Las plataformas online más populares en Rusia (LiveJournal o VK) tienen diferentes modos de gobernanza, diferentes políticas en lo referente a la libertad de expresión, funcionalidades distintas de las que son populares en Estados Unidos o en China. Sí, puede que a todas las llamemos «plataformas online» o «plataformas de blogs», pero, a un micronivel, a ese nivel que conforma la interacción con el usuario y el comportamiento de este, son profundamente distintas.
Estas plataformas, cuya evolución ha estado condicionada por la peculiaridad de las condiciones políticas en las que surgieron, han dado lugar a ciudadanos distintos y a formas distintas de hacer política.
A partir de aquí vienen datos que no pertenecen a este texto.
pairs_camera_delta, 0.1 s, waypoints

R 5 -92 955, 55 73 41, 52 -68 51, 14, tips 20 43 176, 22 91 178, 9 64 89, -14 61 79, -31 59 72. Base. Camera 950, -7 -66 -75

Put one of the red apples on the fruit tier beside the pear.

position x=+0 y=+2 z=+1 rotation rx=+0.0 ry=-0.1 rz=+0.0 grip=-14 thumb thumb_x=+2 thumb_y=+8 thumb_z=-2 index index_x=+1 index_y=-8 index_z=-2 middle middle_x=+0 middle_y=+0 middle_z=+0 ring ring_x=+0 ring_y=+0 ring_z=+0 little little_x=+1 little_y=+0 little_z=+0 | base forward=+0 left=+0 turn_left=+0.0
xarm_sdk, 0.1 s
Esto no quiere decir que no puedan originar políticas democráticas, protestas y manifestaciones de ira pública —como bien sabemos por las noticias—, pero, aun si es así, probablemente lo hacen por vías y modalidades diferentes de comportamiento. Con ello deseo apuntar que quizá no sea buena idea tomar una instantánea de la totalidad de plataformas, comportamientos y usuarios de un país, llamarla «internet» y a continuación compararla con una instantánea de la totalidad de otras plataformas, otros comportamientos y otros usuarios de otro país sobre la suposición falsa de que todo es, en cierta manera, internet. No es el mismo internet, nunca lo ha sido y nunca lo será.
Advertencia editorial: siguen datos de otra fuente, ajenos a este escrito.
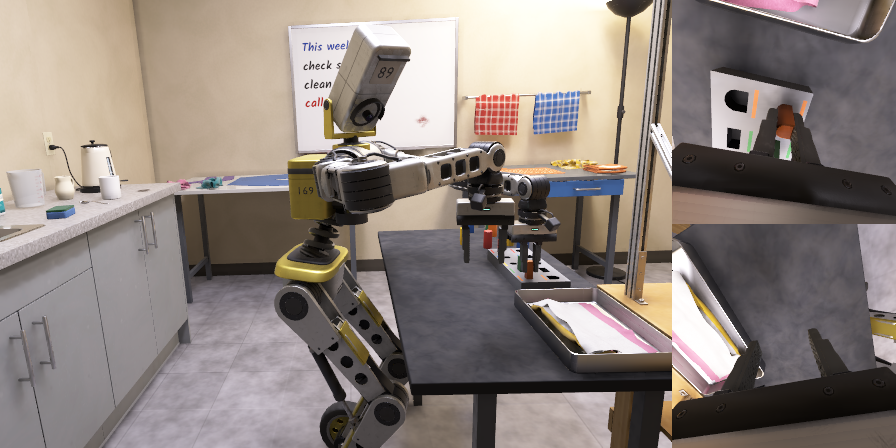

Pero es que incluso en el contexto de un único país parece imposible responder nuestra pregunta inicial sobre las «consecuencias políticas de internet». Si, digamos, «el internet ruso» está hecho de plataformas, estándares, comportamientos de usuario, etcétera, y si admitimos que tanto su composición individual como la forma en que se relacionan los unos con los otros son en sí mismos producto de la historia, la política, la economía y la cultura, entonces estamos preguntando en esencia por las «consecuencias políticas de la política», una tautología donde las haya. La noción de internet tal y como se emplea en el discurso popular no es el mismo «internet» que experimentan los usuarios sobre el terreno
No existe una idea platónica de internet, tampoco un objeto abstracto y estable alrededor del cual podamos construir una filosofía o una ciencia política o sobre cuyas repercusiones podamos reflexionar. Es decir, por supuesto que existe en cuanto a presencia ubicua en nuestro debate público, pero eso no es internet tal y como lo experimentan sus actores —los que hacen de verdad la política— sobre el terreno.